Although the present invention has been explained by the embodiments shown in the drawings described above, it should be understood to the ordinary skilled person in the art that the invention is not limited to the embodiments, but rather that various changes or modifications thereof are possible without departing from the spirit of the invention. Accordingly, the scope of the invention shall be determined only by the appended claims and their equivalents.

Claims

1. A liquid crystal display, comprising:

a gate driver driving gate lines on a liquid crystal display panel;

a timing controller controlling the gate driver; and

a masking part selectively intercepting a gate output enable signal corresponding to an abnormal state of a gate high voltage, wherein the gate output enable signal is supplied to the gate driver from the timing controller.

2. The liquid crystal display according to claim 1, wherein the masking part intercepts the gate output enable signal during an abnormal period when the gate high voltage drops below a designated voltage.

3. The liquid crystal display according to claim 1, wherein the masking part includes:

a detection part detecting an abnormal period of the gate high voltage to generate a gate voltage abnormality detection signal; and

a switching part switching the gate output enable signal and the gate voltage abnormality detection signal in accordance with the gate voltage abnormality detection signal.

4. The liquid crystal display according to claim 3, further comprising:

a period-extending part connected between the detection part and the switching part for further extending a period, during which the gate output enable signal is intercepted, by a designated period in use of the gate voltage abnormality detection signal.

5. The liquid crystal display according to claim 4, wherein the period-extending part delays the gate voltage abnormality detection signal for the designated period to supply the delayed gate voltage abnormality detection signal to the switching part.

6. The liquid crystal display according to claim 3, wherein the detection part includes:

a sensing part sensing a voltage level of the gate high voltage; and

a logical signal generator for generating the gate voltage abnormality detection signal with any one logical state of high state or low state in accordance with the voltage level of the sensed gate high voltage to supply the generated gate voltage abnormality detection signal to the switching part.

7. The liquid crystal display according to claim 2, further comprising:

a second masking part selectively intercepting the gate output enable signal supplied from the timing controller to the masking part, in accordance with a reset signal.

8. A driving method of a liquid crystal display, comprising the steps of:

generating a gate voltage abnormality detection signal corresponding to an abnormal state of a gate high voltage; and

selectively intercepting a gate output enable signal supplied from a timing controller to a gate driver in accordance with the gate voltage abnormality detection signal.

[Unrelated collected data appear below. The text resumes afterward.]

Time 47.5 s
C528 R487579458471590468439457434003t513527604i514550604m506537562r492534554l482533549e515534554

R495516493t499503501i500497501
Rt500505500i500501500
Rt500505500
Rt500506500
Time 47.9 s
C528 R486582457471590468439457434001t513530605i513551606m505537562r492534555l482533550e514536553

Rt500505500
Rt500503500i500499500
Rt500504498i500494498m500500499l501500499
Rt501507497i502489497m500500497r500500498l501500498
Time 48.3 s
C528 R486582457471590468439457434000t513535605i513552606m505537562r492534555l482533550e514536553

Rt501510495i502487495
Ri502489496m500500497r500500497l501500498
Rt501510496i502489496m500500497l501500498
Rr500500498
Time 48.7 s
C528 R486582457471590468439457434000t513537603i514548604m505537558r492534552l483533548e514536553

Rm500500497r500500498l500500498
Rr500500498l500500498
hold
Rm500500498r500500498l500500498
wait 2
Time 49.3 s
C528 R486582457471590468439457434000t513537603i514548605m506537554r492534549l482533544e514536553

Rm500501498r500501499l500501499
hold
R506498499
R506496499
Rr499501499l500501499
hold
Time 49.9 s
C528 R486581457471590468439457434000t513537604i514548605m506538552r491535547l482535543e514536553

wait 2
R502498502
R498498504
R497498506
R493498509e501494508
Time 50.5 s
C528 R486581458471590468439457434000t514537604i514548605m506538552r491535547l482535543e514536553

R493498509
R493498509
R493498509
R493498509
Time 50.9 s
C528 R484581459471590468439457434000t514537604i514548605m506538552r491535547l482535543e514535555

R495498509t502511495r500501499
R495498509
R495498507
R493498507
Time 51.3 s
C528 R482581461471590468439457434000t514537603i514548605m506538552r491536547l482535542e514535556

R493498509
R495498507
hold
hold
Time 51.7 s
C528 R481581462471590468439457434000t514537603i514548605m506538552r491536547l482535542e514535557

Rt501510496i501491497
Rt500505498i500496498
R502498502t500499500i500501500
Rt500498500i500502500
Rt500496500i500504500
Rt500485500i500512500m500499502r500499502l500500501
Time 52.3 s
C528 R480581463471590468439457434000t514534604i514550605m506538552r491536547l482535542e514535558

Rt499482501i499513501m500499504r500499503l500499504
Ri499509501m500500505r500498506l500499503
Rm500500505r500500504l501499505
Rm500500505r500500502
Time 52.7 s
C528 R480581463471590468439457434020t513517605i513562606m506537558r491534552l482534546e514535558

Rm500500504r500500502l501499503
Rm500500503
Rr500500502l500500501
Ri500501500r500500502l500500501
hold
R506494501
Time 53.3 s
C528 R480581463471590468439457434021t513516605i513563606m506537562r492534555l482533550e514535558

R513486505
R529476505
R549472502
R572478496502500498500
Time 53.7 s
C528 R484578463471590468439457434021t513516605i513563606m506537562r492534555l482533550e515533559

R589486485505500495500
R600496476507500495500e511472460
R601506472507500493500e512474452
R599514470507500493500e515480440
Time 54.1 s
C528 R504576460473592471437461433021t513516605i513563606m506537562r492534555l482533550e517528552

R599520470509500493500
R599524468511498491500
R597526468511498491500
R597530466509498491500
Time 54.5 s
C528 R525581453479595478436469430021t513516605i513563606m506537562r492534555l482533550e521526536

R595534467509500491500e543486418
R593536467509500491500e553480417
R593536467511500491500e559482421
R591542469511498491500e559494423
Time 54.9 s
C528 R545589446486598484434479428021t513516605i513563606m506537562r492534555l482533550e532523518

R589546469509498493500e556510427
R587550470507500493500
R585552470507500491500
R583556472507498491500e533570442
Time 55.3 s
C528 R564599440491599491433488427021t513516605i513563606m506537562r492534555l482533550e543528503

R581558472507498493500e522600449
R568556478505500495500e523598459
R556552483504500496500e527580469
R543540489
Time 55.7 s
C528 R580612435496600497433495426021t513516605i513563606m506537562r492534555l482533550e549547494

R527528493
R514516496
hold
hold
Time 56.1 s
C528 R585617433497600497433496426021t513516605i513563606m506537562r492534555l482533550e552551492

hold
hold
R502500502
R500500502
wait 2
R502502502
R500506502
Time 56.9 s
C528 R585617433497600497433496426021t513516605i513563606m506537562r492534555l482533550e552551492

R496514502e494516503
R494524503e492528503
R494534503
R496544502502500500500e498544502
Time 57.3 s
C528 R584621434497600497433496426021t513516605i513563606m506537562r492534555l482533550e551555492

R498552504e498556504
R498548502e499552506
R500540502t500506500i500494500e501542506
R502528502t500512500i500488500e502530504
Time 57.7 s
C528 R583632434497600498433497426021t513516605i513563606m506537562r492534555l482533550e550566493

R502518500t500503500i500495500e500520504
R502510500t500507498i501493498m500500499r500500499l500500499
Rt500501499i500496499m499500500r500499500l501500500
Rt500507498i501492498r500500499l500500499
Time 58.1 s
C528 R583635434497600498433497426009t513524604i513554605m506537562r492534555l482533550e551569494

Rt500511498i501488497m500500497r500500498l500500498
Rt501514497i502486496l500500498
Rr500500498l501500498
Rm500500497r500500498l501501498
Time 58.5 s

9. The driving method according to claim 8, wherein the gate output enable signal is intercepted during an abnormal period when the gate high voltage drops below a designated voltage, in the step of selectively intercepting the gate output enable signal.

10. The driving method according to claim 8, wherein the step of generating the gate voltage abnormality detection signal includes:

sensing a voltage level of the gate high voltage; and

generating the gate voltage abnormality detection signal with any one logical state of high state or low state in accordance with the sensed voltage level.

11. The driving method according to claim 8, further comprising the step of:

having the gate output enable signal further intercepted for a designated period in response to the gate voltage abnormality detection signal.

12. The driving method according to claim 8, wherein the gate output enable signal is output to the gate driver if the gate high voltage is in a normal state and is intercepted if the gate high voltage is in an abnormal state during the step of selectively intercepting the gate output enable signal.